Understanding the “Fiscal Cliff”

28 December 2012

 Most readers will have come across the expression “Fiscal Cliff” in recent weeks as the US heads for a showdown between Republican and Democrat law makers. As is often the case these days, words and phrases are readily picked up by the media and repeated ad nauseam without much in the way of explanation.

A useful discussionof the mechanics of the so-called “fiscal cliff” appeared today in the Business Spectator publication and is available here.

There has been some speculation that President Obama is not necessarily looking for a speedy resolution to negotiations with the Republicans on this issue. If there is no substantive agreement prior to 31 December, the two main effects are: (i) an end to certain tax cuts and (ii) the implementation of a variety of spending cuts.

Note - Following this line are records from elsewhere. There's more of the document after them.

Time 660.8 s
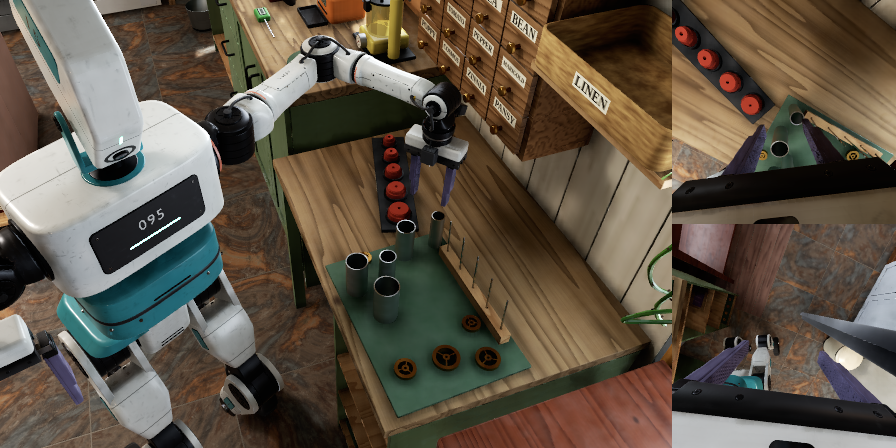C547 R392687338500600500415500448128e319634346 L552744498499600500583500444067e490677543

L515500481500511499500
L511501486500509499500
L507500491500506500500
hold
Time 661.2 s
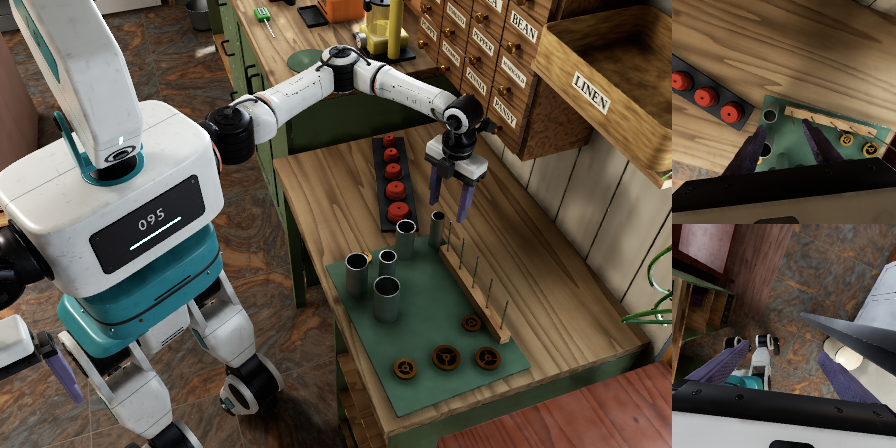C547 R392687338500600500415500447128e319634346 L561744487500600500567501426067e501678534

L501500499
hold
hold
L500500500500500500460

One strategy is for the President to then introduce a bill legislating for the re-introduction of tax cuts for all but the top 2% of income earners. This would be very difficult for the Republicans to oppose. Furthermore a significant proportion of the spending cuts relate to defence expenditure which again would hurt the Republicans more than the Democrats. So there is a strong case that President Obama may fare quite well out of any stalemate that ensues over the coming days and weeks. Certainly he is holding a stronger hand that his opponents and, being in his second (and final) term as President, is not looking to curry any favours with the electorate.

Needless to say the markets will be underwhelmed by the uncertainty that would follow a breakdown in negotiations – in which case volatility will be king once again.